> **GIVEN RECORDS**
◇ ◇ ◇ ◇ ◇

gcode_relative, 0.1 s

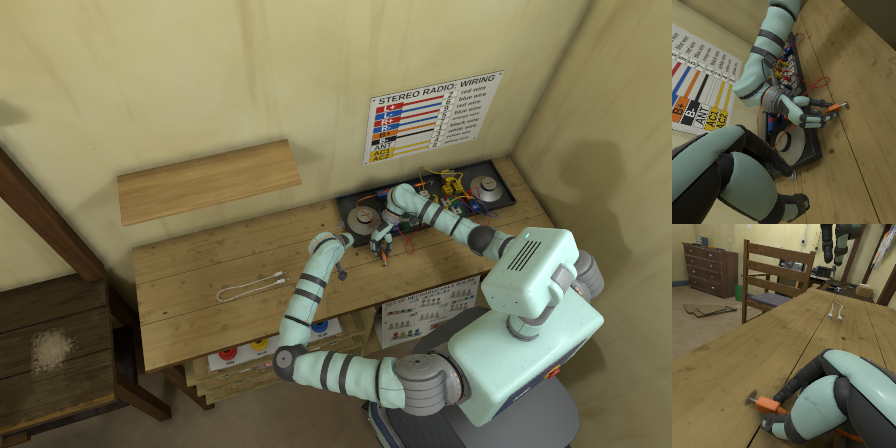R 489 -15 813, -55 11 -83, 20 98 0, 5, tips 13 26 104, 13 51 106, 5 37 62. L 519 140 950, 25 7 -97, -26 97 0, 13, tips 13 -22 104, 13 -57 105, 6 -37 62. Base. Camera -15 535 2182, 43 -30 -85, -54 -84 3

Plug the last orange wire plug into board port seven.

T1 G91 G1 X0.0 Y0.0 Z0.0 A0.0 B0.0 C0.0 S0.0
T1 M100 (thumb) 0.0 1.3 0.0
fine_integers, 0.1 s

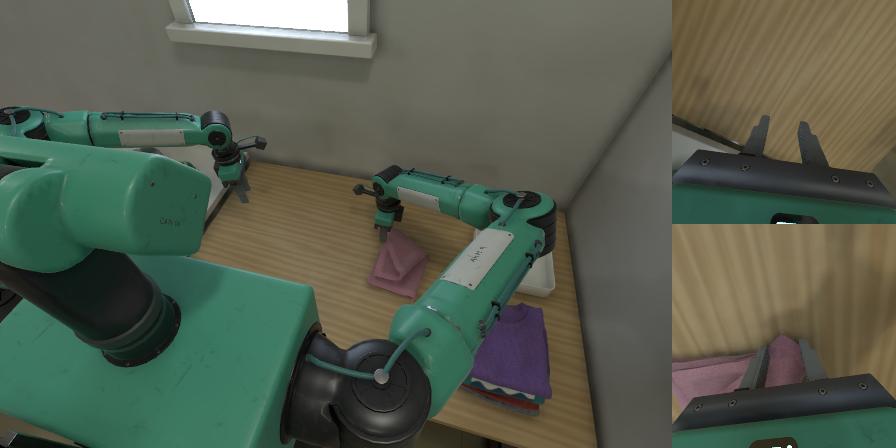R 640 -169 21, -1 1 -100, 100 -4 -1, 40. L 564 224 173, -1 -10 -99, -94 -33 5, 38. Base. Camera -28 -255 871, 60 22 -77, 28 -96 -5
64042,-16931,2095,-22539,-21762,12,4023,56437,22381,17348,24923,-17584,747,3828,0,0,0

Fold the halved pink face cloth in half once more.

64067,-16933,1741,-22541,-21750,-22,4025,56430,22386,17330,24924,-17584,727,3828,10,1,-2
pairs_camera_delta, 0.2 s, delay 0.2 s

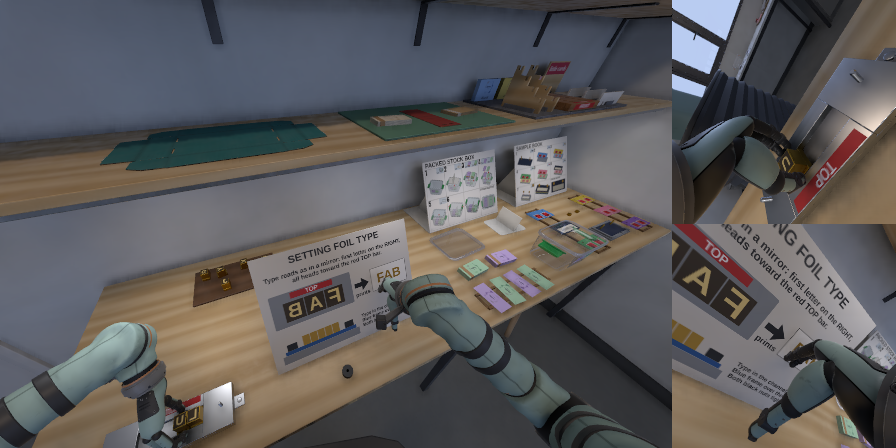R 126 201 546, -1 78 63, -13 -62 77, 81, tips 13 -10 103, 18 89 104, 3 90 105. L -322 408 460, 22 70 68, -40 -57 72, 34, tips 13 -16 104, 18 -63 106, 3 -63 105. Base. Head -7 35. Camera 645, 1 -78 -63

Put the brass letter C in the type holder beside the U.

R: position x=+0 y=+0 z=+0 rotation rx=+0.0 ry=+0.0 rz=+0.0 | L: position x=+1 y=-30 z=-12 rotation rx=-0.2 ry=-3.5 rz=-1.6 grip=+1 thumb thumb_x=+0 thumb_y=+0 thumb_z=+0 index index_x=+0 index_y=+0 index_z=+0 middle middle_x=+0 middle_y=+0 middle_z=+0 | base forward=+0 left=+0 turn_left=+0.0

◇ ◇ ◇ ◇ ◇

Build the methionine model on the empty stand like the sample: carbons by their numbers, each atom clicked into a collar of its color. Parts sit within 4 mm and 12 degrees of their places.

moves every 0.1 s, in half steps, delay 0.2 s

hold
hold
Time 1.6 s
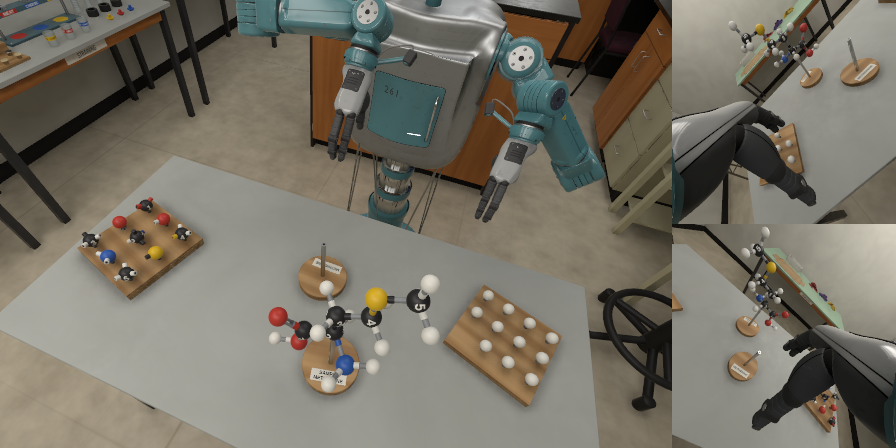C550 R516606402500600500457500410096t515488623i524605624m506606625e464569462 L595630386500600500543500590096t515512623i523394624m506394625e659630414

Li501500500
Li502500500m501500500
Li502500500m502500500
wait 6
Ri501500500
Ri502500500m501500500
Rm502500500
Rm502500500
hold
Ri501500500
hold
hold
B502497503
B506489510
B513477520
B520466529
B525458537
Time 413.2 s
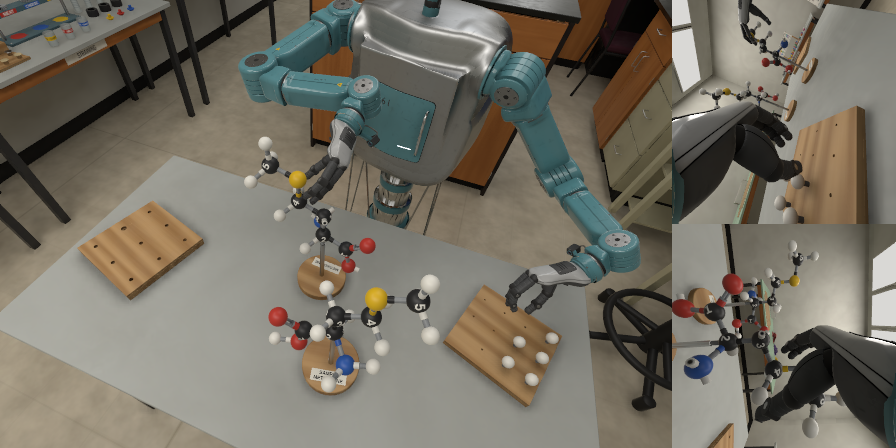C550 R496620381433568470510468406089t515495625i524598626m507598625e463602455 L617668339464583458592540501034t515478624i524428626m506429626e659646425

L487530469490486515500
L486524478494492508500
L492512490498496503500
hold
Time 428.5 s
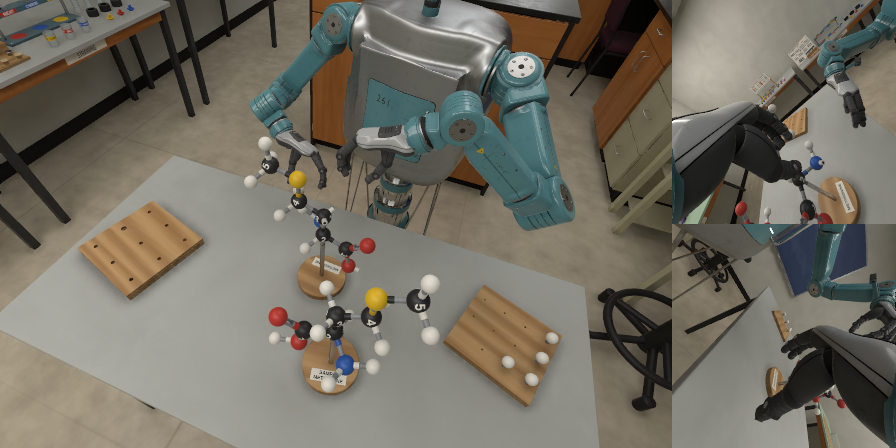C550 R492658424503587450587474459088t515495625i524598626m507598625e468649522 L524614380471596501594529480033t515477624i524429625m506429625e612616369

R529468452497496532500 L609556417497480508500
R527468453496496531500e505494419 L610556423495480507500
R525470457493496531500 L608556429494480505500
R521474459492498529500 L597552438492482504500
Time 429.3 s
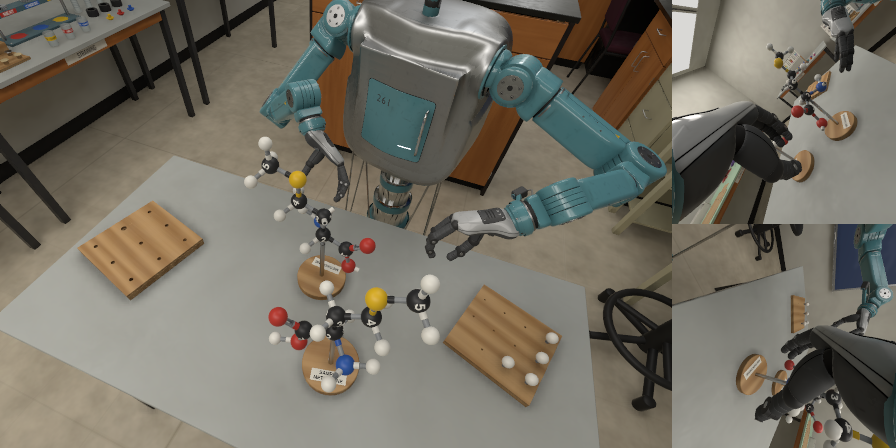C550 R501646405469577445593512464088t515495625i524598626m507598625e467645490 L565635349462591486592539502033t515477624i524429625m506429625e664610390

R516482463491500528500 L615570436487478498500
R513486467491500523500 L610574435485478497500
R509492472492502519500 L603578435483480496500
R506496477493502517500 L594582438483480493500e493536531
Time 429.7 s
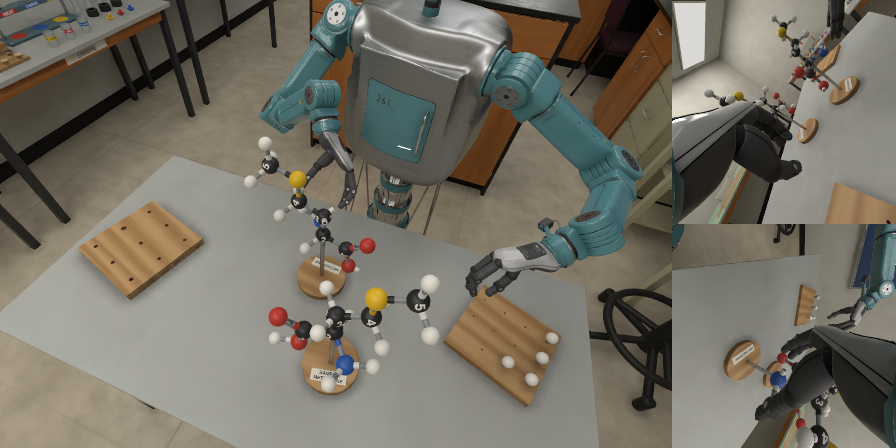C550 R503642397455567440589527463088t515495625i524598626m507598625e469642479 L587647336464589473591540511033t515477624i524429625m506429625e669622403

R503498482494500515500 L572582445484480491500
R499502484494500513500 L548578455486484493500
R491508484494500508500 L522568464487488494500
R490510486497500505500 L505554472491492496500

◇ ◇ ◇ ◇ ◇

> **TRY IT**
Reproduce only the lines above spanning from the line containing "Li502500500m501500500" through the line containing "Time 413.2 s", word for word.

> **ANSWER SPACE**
Li502500500m501500500
Li502500500m502500500
wait 6
Ri501500500
Ri502500500m501500500
Rm502500500
Rm502500500
hold
Ri501500500
hold
hold
B502497503
B506489510
B513477520
B520466529
B525458537
Time 413.2 s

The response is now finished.